The handsome face taunted him. The heavy-lidded eyes, the seductive, gaily jeering mouth. Again Joseph heard the remark that Cleophas had made about Mary one Sabbath on the way to the synagogue. It had set Joseph at his throat. One minute friends, the next murderous enemies, they had rolled in the dust, dressed though they were in their best garments, battering each other. Then, panting, both were on their feet. And Cleophas, with an expression more of surprise than anger, was staring at the blood that spurted from his splendid purpling nose.
"Just look what you've done to my robe," he'd scolded, grinning. "Now I'll have to go home and change." He glanced about, alert for his reputation. "Fortunately nobody saw us. And for her sake I won't speak of this if you won't."
"For
her
sake!" Joseph had cried, furious. "What of the vile thing you said about her?"
"Oh, that.
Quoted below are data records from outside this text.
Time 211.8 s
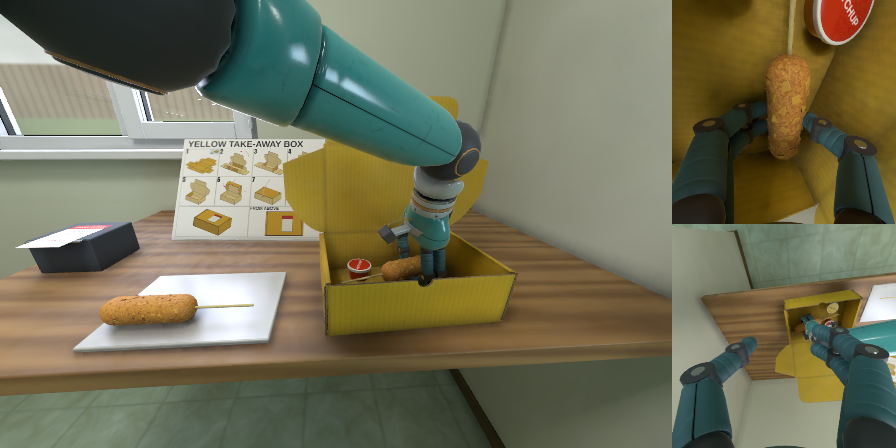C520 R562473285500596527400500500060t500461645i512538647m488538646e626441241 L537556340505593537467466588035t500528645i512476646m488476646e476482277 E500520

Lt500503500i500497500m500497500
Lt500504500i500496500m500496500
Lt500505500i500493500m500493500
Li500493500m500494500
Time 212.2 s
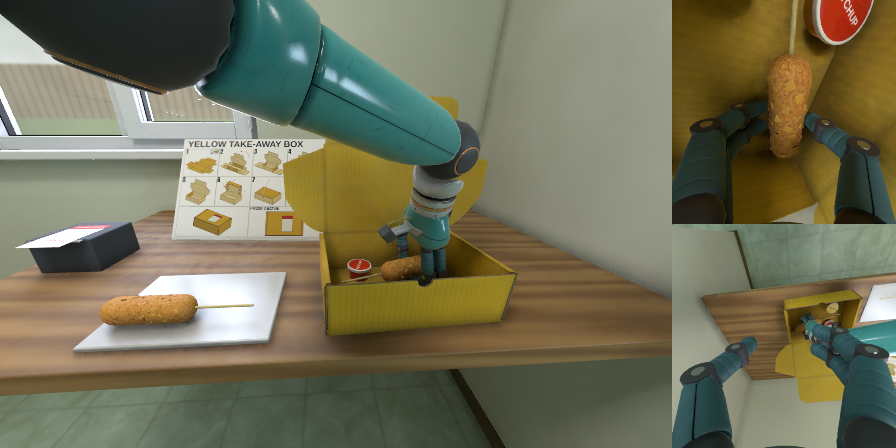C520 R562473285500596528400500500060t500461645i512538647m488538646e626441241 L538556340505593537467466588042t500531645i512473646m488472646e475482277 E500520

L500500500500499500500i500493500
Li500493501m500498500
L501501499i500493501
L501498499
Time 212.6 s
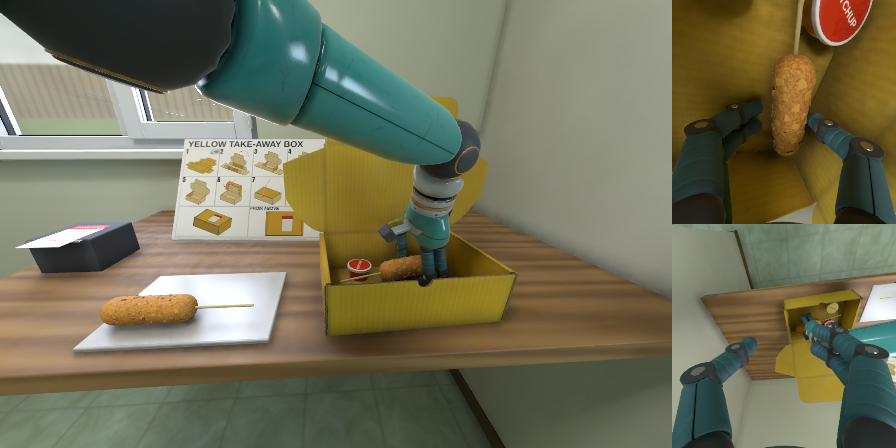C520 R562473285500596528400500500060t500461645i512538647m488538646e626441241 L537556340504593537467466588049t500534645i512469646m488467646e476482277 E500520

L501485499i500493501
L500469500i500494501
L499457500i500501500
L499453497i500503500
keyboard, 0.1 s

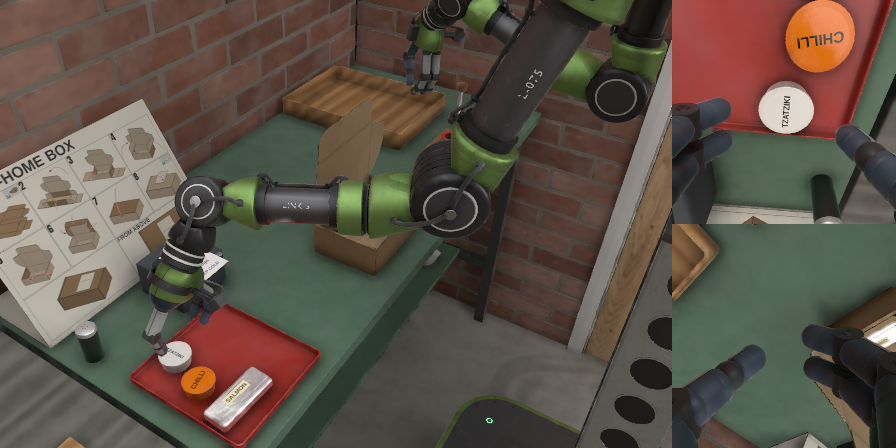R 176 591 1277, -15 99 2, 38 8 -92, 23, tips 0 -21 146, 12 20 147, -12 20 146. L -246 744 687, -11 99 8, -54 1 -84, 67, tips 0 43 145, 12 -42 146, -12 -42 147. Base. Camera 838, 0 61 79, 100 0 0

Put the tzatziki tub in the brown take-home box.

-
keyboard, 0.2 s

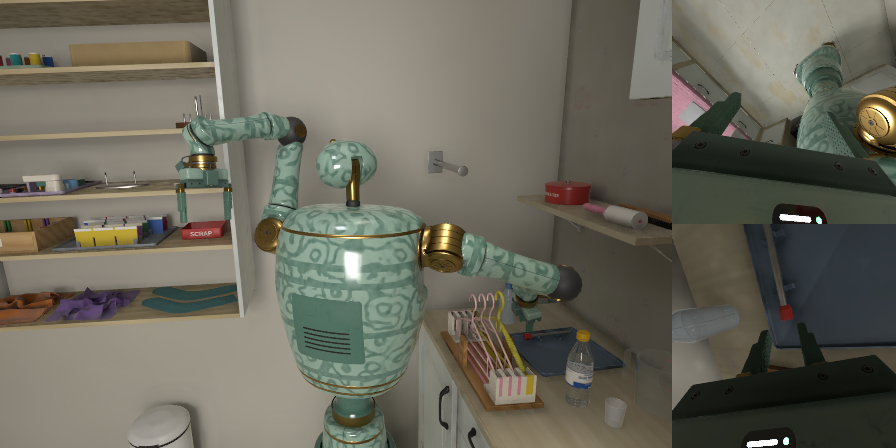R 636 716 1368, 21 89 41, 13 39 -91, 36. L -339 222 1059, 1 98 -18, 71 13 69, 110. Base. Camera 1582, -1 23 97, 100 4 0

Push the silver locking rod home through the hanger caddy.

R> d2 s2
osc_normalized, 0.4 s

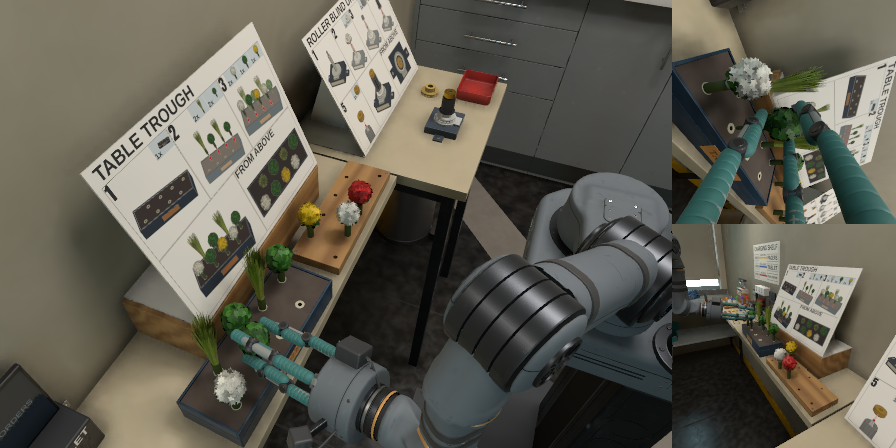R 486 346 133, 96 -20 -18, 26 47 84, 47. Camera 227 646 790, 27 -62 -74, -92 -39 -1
Come now, don't tell me you haven't thought of her that way yourself?" Suave even in his dishevelment, he had mopped his face with the skirt of his striped linen robe. "Or is it milk that flows in your veins instead of good red blood?" Cleophas laughed again richly, flinging out his hands—"Of which I seem to have no lack!"
"What you lack is a decent tongue."
"True, true," Cleophas admitted cheerfully. "My tongue has been colored, no doubt, by the talk I hear in the ports of Tyre and Sidon. But I assure you I meant no offense either to you or to our pure and beautiful Mary." He had even slapped a jaunty hand on Joseph's taut shoulder. "And now let's go before the gossips come along and ruin all of us."
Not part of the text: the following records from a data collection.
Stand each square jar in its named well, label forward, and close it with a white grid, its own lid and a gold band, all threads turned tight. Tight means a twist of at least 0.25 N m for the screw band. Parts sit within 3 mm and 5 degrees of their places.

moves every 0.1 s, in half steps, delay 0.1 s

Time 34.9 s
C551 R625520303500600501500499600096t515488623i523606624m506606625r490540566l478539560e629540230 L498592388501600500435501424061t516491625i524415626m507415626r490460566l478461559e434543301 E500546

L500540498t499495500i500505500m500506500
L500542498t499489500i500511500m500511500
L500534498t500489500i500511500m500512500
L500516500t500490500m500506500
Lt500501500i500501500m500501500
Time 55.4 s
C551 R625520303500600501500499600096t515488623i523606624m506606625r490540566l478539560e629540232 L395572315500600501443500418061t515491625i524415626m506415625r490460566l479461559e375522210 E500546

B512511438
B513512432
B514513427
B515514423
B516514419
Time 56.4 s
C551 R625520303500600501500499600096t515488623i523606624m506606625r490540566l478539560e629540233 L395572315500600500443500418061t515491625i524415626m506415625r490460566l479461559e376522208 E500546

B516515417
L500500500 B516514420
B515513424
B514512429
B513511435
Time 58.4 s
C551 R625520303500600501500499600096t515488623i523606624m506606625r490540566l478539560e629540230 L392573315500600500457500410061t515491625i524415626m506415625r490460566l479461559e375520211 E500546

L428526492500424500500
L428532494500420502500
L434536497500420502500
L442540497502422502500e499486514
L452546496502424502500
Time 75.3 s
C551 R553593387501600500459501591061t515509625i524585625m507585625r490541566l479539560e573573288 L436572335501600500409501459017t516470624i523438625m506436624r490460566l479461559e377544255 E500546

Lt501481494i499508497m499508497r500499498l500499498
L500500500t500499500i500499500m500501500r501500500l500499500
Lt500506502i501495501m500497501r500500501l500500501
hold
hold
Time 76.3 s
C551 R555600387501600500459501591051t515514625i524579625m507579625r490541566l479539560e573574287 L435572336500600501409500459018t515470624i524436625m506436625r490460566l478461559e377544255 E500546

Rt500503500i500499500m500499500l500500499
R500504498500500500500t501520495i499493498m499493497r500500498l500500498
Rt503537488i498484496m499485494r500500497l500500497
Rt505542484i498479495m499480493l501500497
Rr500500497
His rival's casualness only increased Joseph's indignation. From that day the mere thought of the merchant's son had been enough to make his fists clench. And now it was he, even he, his mother said, who was about to seek Mary's hand.
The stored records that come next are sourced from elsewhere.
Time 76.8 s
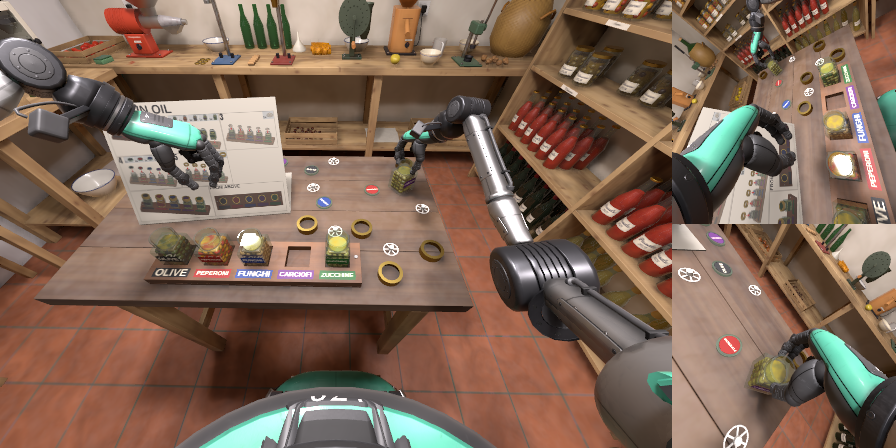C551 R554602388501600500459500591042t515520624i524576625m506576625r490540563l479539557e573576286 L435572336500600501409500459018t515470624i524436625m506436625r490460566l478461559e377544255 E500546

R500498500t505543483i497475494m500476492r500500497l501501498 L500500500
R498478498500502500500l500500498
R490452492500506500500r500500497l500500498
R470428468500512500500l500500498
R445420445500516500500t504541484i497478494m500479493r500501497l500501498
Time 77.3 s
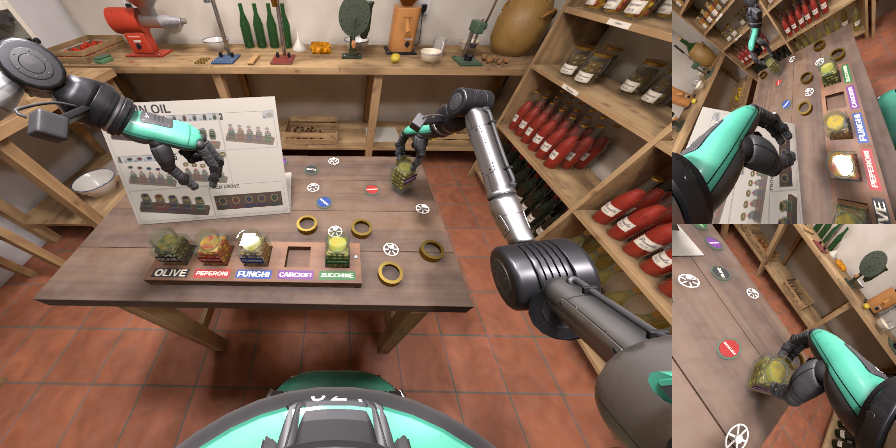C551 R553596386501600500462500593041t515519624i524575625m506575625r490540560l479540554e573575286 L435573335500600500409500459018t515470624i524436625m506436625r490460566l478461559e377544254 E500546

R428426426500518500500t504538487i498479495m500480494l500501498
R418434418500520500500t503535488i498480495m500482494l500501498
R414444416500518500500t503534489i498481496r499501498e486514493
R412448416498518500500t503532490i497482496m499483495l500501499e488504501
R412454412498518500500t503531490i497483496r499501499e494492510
In his frenzy Joseph had paced the fields and forests, scarcely knowing where he went. But in late afternoon, thirsty and spent, he had flung himself down under a terebinth tree and slept. And when he awoke it had been with a curious sense of release. The sun was setting, laying a banner of flaming orange across the sky. Overhead a hawk was lazily wheeling. He could smell the dry toasty wheat that rustled just beyond the fence, and the rich black earth beneath his head. He could hear the crunch and rattle of stones as farmers trudged the roads that led home, sickles over their shoulders. His tongue was dry, his bones stiff, but the feverish thirst with which he had dropped to the ground was gone. One hand over his eyes, he lay staring into the vast blueness, now turning to lavender, and considering his lot.
His parents were right. He was in no position to compete with anyone. To press his cause would only result in failure and humiliation for his family, and distress to Mary's. For several years, in crisp, firm little ways, Hannah had been making her attitude plain. She never returned his mother's offerings in kind —cakes or flowers or wild honey. She managed to hasten her children off when they would have lingered to mingle with those of Jacob after services. And seldom had Joachim brought any business to his shop. A subtle yet very real barrier had separated them, a barrier as forbidding as if Mary's people had been wealthy and highborn.
"Is it never to be then?" he demanded of the empty, uncaring space above. He searched it vainly a moment for some sign. And Joseph's eyes were wet, in part for the immutable loss of Mary, but in part for the loss of his faith. He thought with shame and bitterness of the long communion that in his desire he had conjured up. He had given himself the answers all the time! Now he saw that the true worshiper does not expect answers. The days were long past when God summoned Moses up onto a mountain, or revealed himself through a burning bush or a ladder of stars. This was a new age and a new era, where the true believer did not expect such evidence from Jahveh. Least of all should he expect personal favors.
"So be it."
He watched a lizard dart up the tree, its iridescent blue whip of tail quivering. He sat up and plucked a leaf from a low bough and bit down hard upon it. Its taste was bitter, like life. But it existed. It was. As he was and would continue to be. Even without her who had gradually become his primary excuse for being, he would survive. But how? How? The prospect was scalding.